Note that we haven't done anything with caldac[3]. It clearly
does something useful, but until we attempt a coarse calibration,
it's not certain what it does. It turns out to be a fine postgain
adjustment.
In this example, there doesn't appear to be a caldac that affects
unipolar zero offset, so it will not be used in the final function:
void cal_ni_pci_mio_16xe_10(void)
{
postgain_cal(ni_zero_offset_low, ni_zero_offset_high, 2);
cal1(ni_zero_offset_high, 8);
cal1(ni_reference_low, 0);
cal1(ni_reference_low, 1);
}
There are a number of functions that are useful for optimizing a
given caldac, each optimized for different cases. The inconsistently
named postgain_cal() and cal1() measure the observable(s) at a
number of points throughout the entire caldac range, and then do a
linear fit to determine the optimum value for caldac. These functions
are good if the caldac dependence is strictly linear. They are also
useful if the target value for the observable is at the endpoint of
the measurable range, as when measuring unipolar zero offset, since
the functions automatically compensate for bad input values.

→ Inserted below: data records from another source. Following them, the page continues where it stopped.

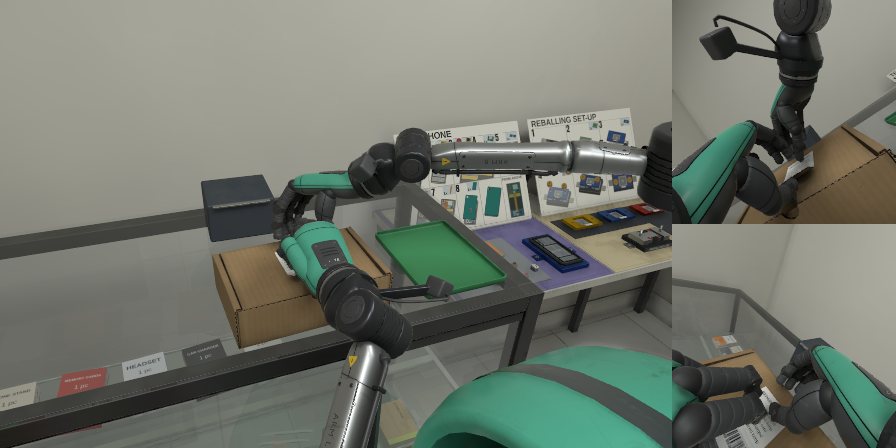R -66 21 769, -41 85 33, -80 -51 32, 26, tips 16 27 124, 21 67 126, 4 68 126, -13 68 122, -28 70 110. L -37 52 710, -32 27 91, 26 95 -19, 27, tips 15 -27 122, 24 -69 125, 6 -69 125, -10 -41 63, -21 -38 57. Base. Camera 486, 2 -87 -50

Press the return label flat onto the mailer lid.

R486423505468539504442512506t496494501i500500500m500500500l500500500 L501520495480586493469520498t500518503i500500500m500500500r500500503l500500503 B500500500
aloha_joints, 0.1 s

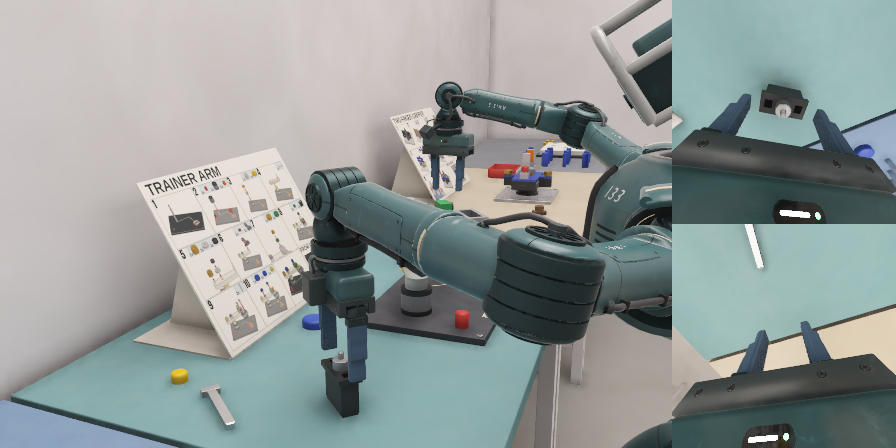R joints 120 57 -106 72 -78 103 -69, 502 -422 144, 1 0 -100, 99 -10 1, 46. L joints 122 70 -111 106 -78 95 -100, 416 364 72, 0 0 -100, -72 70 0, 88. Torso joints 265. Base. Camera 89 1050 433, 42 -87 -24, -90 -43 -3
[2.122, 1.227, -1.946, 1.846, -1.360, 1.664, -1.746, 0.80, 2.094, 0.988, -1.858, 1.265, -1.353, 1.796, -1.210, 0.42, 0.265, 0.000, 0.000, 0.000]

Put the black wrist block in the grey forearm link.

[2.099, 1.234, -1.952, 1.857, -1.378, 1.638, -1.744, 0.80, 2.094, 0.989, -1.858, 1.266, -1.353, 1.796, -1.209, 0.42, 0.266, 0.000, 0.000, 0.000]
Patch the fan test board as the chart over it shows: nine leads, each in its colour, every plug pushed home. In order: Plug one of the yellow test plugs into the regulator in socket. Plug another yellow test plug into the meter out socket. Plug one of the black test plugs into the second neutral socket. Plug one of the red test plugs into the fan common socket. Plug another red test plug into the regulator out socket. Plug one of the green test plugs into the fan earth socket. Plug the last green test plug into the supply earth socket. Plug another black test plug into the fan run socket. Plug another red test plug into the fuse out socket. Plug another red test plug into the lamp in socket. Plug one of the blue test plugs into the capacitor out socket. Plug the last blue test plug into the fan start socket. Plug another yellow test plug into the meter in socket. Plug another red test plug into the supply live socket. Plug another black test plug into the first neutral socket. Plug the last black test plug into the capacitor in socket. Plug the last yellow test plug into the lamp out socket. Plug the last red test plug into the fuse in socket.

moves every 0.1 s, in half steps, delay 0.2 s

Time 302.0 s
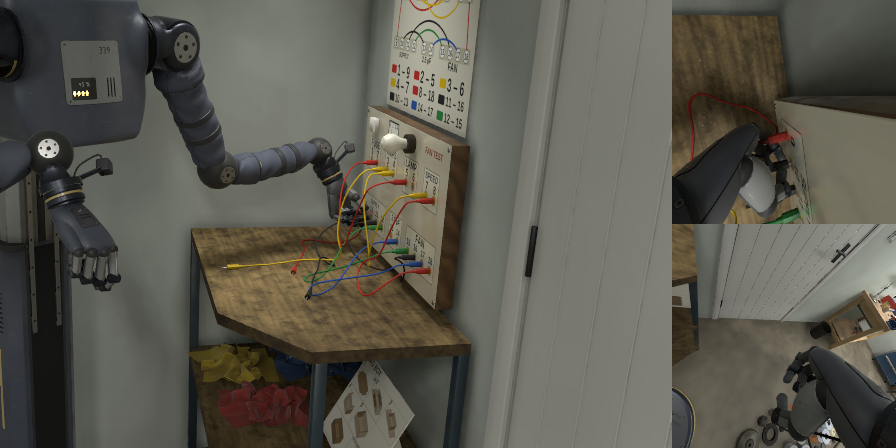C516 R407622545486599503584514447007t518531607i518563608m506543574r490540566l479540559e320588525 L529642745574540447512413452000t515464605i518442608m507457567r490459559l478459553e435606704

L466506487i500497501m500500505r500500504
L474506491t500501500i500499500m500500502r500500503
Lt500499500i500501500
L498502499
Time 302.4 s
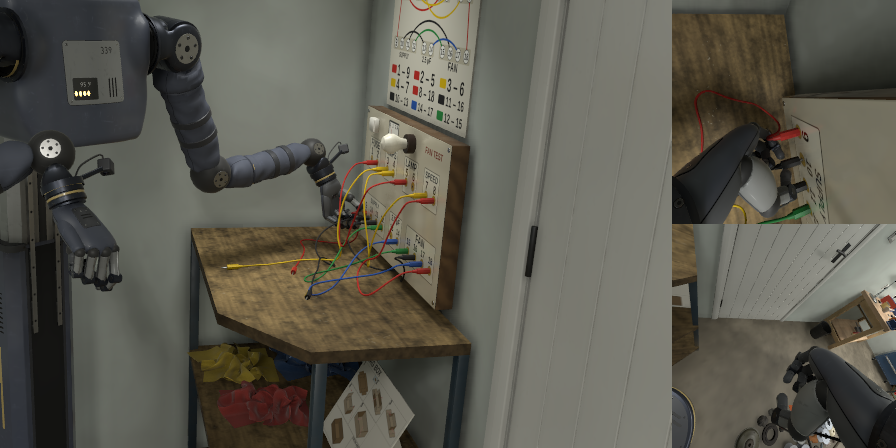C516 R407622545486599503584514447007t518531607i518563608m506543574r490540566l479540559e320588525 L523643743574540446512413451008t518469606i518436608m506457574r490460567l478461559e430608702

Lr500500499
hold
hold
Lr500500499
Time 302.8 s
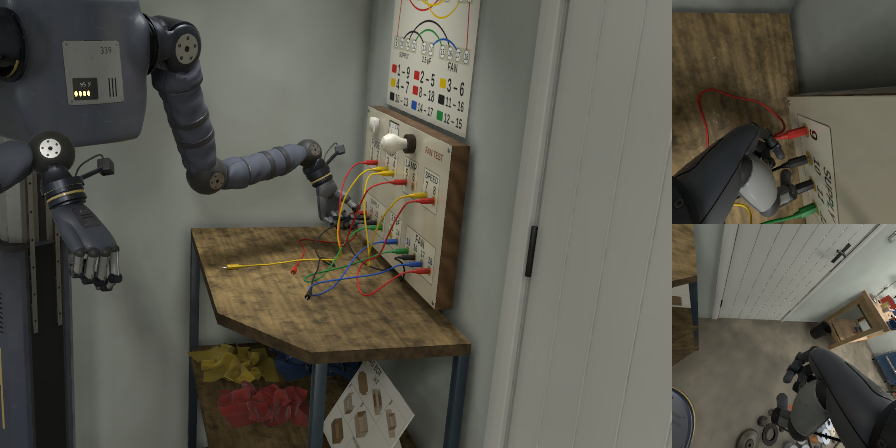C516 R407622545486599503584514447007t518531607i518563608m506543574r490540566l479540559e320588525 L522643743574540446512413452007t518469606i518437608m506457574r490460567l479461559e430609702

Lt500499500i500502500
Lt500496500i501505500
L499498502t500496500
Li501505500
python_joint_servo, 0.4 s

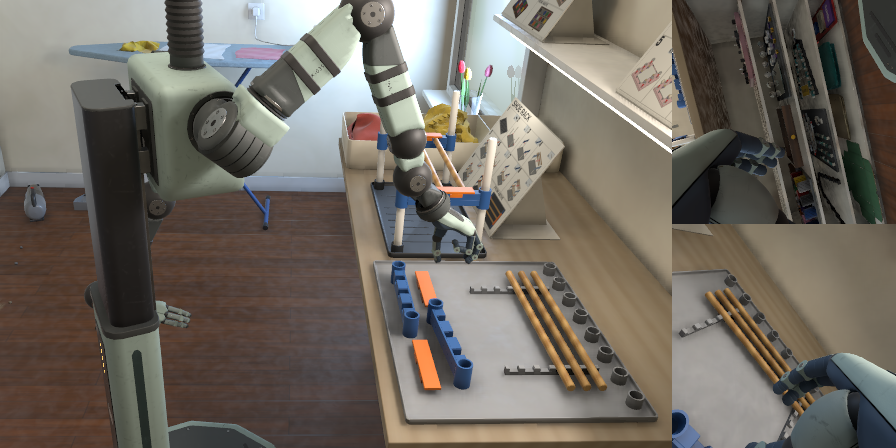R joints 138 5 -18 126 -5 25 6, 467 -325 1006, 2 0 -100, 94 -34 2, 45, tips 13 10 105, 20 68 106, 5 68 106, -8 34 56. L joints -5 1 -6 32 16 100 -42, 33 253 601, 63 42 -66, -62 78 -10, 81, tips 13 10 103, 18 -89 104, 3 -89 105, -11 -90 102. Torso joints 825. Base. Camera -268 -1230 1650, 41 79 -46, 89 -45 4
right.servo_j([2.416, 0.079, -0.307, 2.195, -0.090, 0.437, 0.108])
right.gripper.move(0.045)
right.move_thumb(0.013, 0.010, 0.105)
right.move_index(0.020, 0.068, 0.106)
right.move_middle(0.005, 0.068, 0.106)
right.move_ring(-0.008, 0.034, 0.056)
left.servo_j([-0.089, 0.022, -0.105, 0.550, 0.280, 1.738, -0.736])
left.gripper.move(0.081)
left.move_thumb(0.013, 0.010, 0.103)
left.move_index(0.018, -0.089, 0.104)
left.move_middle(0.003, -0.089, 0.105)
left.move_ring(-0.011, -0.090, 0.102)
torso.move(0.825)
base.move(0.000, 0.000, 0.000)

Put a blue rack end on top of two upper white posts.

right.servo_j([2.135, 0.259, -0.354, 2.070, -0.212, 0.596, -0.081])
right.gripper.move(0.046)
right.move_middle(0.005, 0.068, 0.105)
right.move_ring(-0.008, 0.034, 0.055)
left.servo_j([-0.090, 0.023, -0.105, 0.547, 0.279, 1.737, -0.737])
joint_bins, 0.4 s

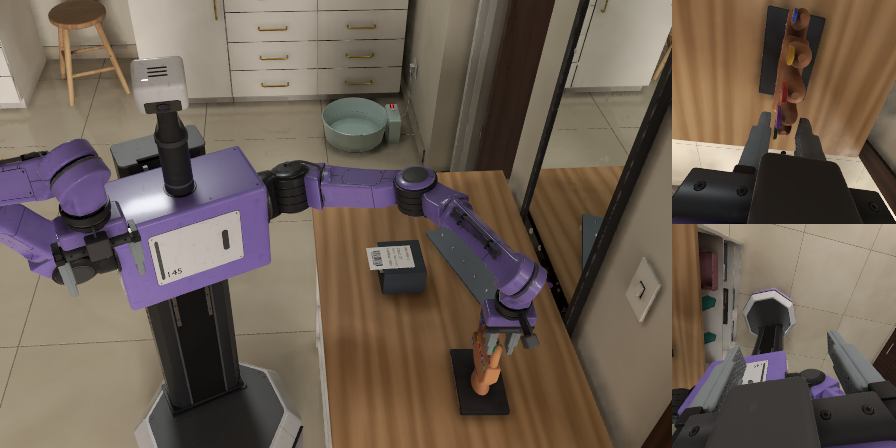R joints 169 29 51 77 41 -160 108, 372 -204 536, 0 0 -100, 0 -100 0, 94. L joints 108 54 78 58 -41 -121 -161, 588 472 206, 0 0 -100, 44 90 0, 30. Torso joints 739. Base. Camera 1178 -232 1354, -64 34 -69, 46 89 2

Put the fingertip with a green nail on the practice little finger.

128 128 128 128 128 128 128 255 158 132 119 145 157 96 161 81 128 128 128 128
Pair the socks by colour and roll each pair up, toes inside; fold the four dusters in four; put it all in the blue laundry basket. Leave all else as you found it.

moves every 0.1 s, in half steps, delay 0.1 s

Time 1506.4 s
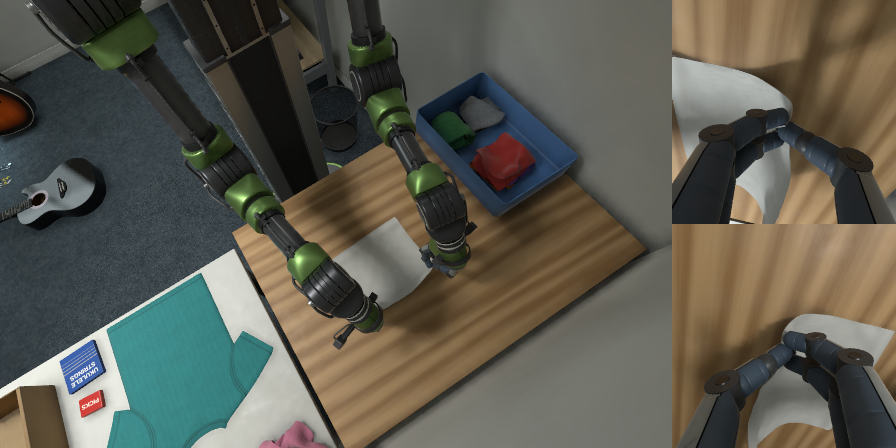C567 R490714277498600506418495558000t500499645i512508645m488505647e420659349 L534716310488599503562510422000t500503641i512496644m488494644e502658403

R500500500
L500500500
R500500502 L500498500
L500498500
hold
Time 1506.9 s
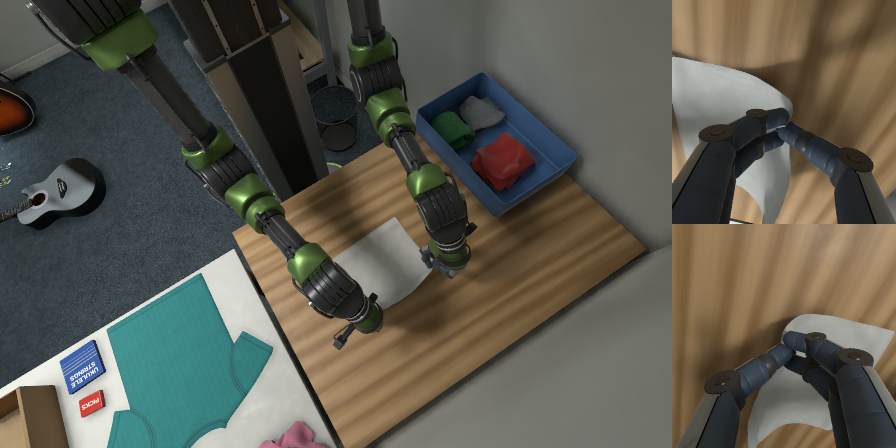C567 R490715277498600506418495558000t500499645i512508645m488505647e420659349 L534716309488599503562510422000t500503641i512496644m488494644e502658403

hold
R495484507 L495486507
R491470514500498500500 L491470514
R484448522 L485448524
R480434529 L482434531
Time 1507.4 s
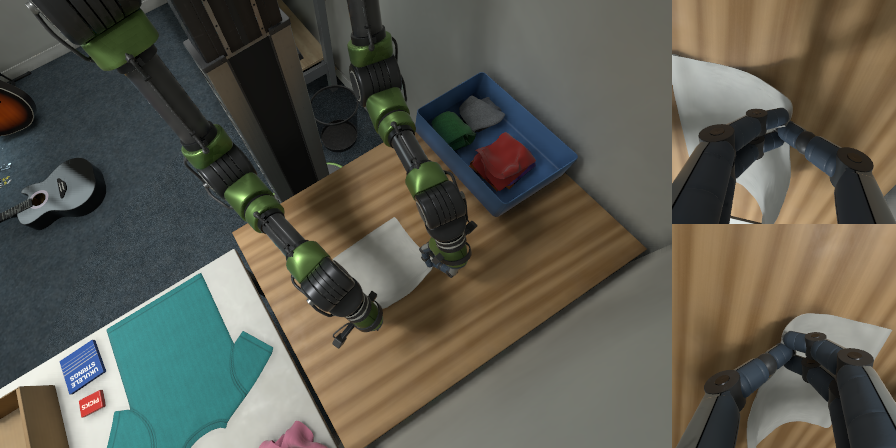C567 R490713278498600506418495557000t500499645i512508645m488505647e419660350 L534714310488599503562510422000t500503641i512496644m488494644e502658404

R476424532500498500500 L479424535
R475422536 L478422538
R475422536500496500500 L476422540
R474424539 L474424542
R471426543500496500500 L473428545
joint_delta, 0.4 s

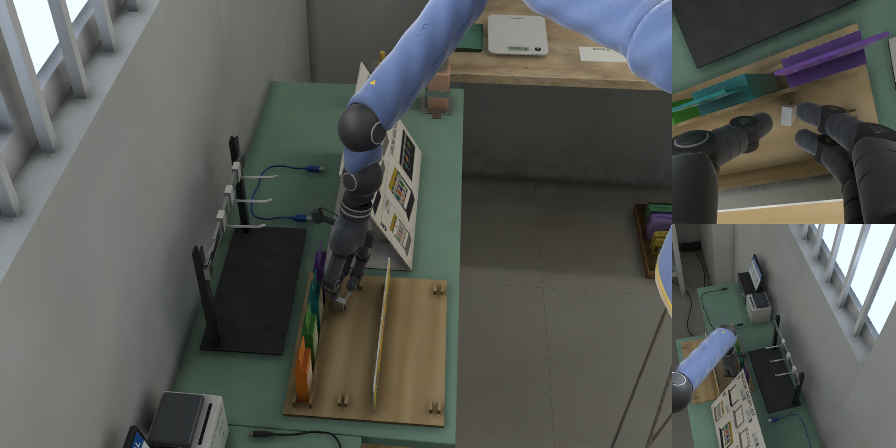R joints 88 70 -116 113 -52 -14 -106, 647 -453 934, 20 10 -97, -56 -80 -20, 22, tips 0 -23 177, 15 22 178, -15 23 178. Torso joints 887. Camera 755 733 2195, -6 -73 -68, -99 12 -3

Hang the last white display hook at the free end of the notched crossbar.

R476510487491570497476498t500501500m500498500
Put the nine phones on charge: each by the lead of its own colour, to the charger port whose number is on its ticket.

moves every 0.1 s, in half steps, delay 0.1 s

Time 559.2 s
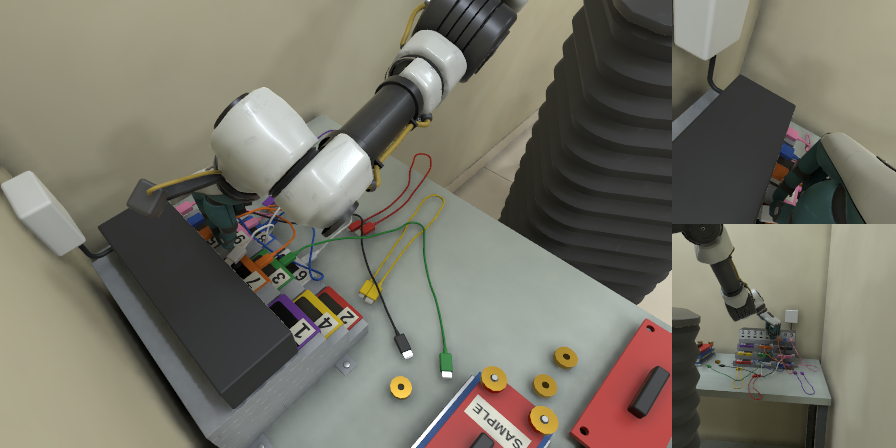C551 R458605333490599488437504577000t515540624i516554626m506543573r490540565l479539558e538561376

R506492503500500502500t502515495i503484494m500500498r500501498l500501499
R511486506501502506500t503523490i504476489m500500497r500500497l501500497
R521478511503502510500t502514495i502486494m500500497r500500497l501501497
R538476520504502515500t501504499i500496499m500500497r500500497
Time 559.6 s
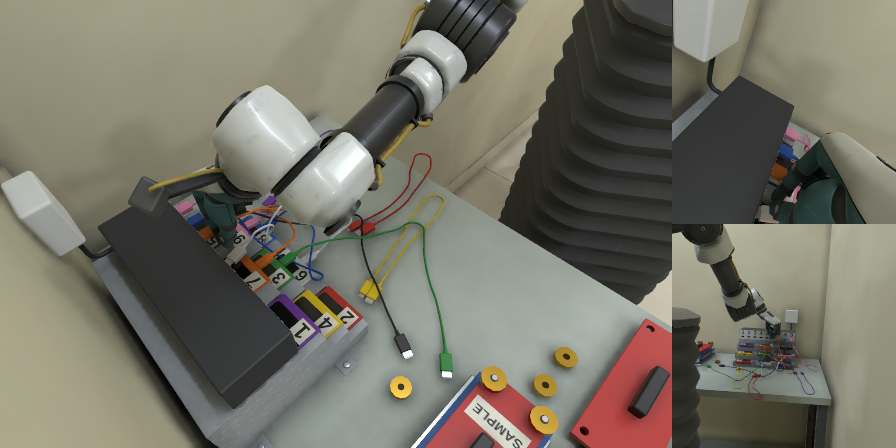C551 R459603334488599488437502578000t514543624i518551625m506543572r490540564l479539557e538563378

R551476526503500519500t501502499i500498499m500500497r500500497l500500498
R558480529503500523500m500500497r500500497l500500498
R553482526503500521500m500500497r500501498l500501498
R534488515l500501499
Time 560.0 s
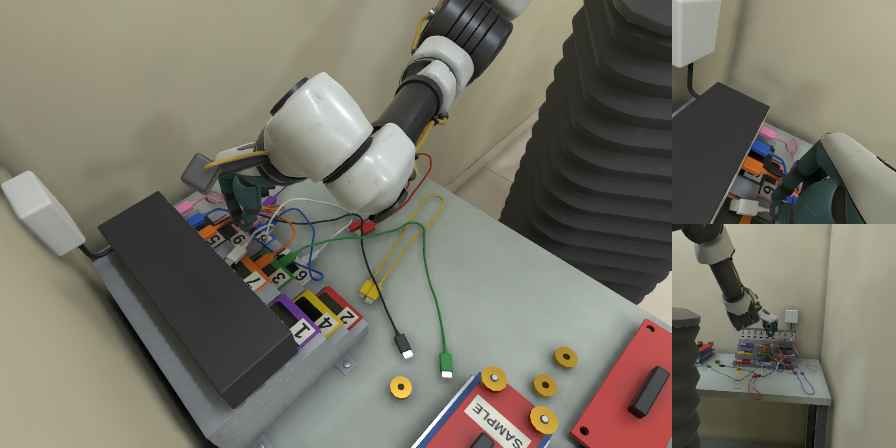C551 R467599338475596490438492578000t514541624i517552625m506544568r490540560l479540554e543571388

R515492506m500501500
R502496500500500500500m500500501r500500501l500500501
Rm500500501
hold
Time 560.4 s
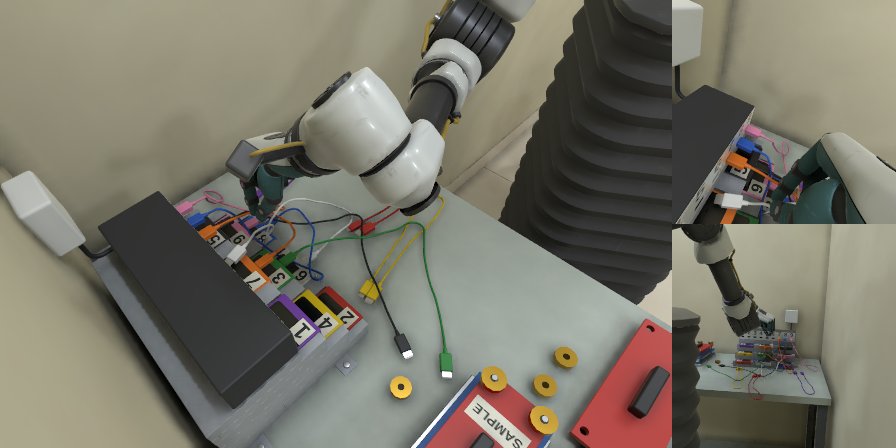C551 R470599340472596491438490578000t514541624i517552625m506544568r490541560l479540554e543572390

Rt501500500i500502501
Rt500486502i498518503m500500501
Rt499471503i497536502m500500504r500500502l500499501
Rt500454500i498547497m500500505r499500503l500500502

The function cal_fine() is useful for fine-tuning of the results of
cal1(), especially if the dependence is close, but not quite linear.
The goodness of the linear fit is quantified by the S_min value in the
log -- an S_min value that is approximately the same (within a factor
of 2 or 3) as dof (degrees of freedom) indicates a good fit. An S_min
value that is about 10 times dof indicates that fine tuning is probably
necessary. An S_min value that is many orders of magnitude larger than
dof indicates that linear fitting should not be used.
The functions cal_binary() and cal_postgain_binary() are used when
the caldac dependence is highly non-linear. It does a binary search
in the range of the caldac to find a decent value. Once a decent
value is found, cal_fine() should be used, since the caldac dependence
should be relatively linear in a small range around that value.